Metabolism professor wants to help environment and dairy producers

Sebastian Arriola Apelo, a UW-Madison assistant professor of metabolism, wants to help the environment and dairy producers by improving how cows use nitrogen.

The utilization of dietary nitrogen by dairy cows is quite low — about 25 percent, Apelo says. The remaining nitrogen is excreted in urine and feces, essentially wasted.

This means dairy producers and water systems surrounding the farm are being harmed.

“Organic forms of nitrogen are very harmful for the environment,” Apelo told WisBusiness.com. “It can leak to undersurface water or coastal waters and increase bacterial populations, and decrease oxygen content in those ecosystems.”

That process leads to reduced biodiversity, he says, as elevated nitrogen levels can cause some organisms to overgrow and crowd out others.

“It’s also harmful for air quality,” he said. “So it’s a general concern.”

He says dairy producers are among the main sources of harmful environmental nitrogen, and as environmental concerns increase, “we have to try to play ahead.”

Lactating dairy cows are expensive to study in the lab, he notes, so he and fellow researchers use what he calls a “scaffolding system” for trying out new approaches for improving nitrogen use, like genetic manipulation or certain medications.

Gene editing allows Apelo and colleagues to delete genes or increase their expression, and then see the corresponding response in milk protein production. Since the lactating cows are so valuable, this process of gene editing starts with established cow cell lines.

“We try it first in vitro, then we have to try to develop further concepts using a mouse as a model, and then we try to prove the concept in the lactating cows,” he said.

Apelo teaches these concepts both to undergraduates and to graduate students in the department. He says the school has nearly 80 lactating cows on hand purely for research, though the milk they produce is sold as well.
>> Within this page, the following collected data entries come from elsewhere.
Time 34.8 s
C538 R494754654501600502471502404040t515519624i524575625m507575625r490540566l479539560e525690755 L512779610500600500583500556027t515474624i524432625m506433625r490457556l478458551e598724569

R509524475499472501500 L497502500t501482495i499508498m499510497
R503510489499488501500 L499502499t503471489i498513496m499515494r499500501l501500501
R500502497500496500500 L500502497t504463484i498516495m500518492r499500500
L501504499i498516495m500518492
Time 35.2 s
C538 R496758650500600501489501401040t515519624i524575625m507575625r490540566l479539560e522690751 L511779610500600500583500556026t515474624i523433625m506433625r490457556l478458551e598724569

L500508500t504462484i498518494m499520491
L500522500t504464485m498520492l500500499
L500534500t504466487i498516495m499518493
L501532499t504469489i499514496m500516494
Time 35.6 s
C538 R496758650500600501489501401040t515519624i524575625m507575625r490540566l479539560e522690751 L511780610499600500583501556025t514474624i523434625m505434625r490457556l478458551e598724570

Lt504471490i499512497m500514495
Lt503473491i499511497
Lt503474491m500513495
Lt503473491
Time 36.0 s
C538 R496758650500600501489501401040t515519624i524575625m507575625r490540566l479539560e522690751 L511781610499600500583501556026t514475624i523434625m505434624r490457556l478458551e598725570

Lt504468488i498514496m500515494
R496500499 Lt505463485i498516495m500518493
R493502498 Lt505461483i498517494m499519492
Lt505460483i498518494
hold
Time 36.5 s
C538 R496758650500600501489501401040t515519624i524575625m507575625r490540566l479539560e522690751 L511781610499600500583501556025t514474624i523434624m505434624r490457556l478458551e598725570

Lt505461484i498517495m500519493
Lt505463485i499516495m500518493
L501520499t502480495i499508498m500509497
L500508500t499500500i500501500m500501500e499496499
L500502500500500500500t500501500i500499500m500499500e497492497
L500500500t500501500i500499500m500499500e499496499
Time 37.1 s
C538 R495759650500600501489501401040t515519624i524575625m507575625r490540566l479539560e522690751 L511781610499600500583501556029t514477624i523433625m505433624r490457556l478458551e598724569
“Once we understand this system better, we can use nutritional approaches that are similar to the approaches we would recommend in the future to the dairy producer, in the cows that we have across the street,” he said. “The students can learn from those lactating cows.”

He says this experimental work could lead to some improvements in the industry, “maybe not in the short-term, but in the mid-term, to be fair.”

“We hope we will be able to do recommendations to the dairy producers,” he said. “They should be able to decrease the protein level in the diet, and supplement it with specific nutrients that are going to allow them to maintain the level of production.”